Guns in America are like cars in America. Woe to anyone who tries to take them away. Of course the truth is that no one is trying to take away guns — regulating gun ownership is similar to how we license cars. Banning the sale of automatic weapons with their high-capacity ammunition clips and expanding background checks on all gun buyers is not so much taking away guns as it is taking away matches while standing next to an open gasoline pump.
The truth is that most folks want a sane society in which people actually like each other. Indeed, this issue of gun control is not about guns at all. I think it’s a deeper spiritual issue. Martin Luther King, Jr. once said, “People often hate each other because they fear each other, they fear each other because they don’t know each other, they don’t know each other because they cannot communicate, they cannot communicate because they are separated.”
What we discover in story after story of the horrible gun massacres is that the perpetrators are deeply alienated, isolated human beings who have lost a connection, a communion with others. We learn that they are already living in a hell of numbness that has distorted their reality to the point where they can no longer feel.
Yet 72 percent of Americans believe that arming guards in schools will protect us. I wonder if the same percentage of Americans believe that armed guards in malls, in theaters, on every street corner, in every bar, at every neighborhood soccer game, at every place of employment and at the front door of every church will protect us from each other? Indeed, should we arm every citizen so that we can be like those old TV westerns where everyone carried a six-shooter? Would that make us secure: a mutually assured society of individuals in an all-against-all culture? Is that the culmination of wisdom for how folks can learn to get along?

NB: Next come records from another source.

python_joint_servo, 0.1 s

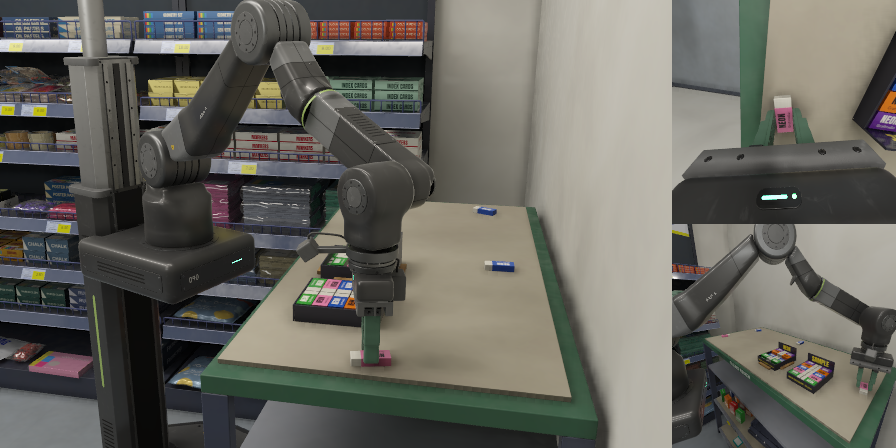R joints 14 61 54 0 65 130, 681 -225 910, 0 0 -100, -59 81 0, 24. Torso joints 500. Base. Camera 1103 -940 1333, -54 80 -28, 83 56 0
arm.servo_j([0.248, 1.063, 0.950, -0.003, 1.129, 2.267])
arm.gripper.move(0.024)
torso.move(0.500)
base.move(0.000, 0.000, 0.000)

Spiritual wisdom knows a better way. And this wisdom is not merely the repository of religious institutions. It is in every human being. It is that within us that yearns for connection with each other.
On Saturday, Feb. 9 the whole city is invited to an interfaith gathering to end gun violence. It starts at 5:30 p.m.
with a prayer vigil at St. Mark’s Episcopal Cathedral, 1245 10th Ave. E., followed at 6 p.m. with a candlelight march to St. James Cathedral, 804 Ninth Ave. Families with children, grandmas and grandpas, gay and straight, conservative and liberal, religious or not: indeed people of good will are encouraged to suit up and show up, to connect, to remind each other that what we really want in this city is to like and trust each other. To remind us that in the end we believe good will outlive evil and that in friendship, peace is truly possible.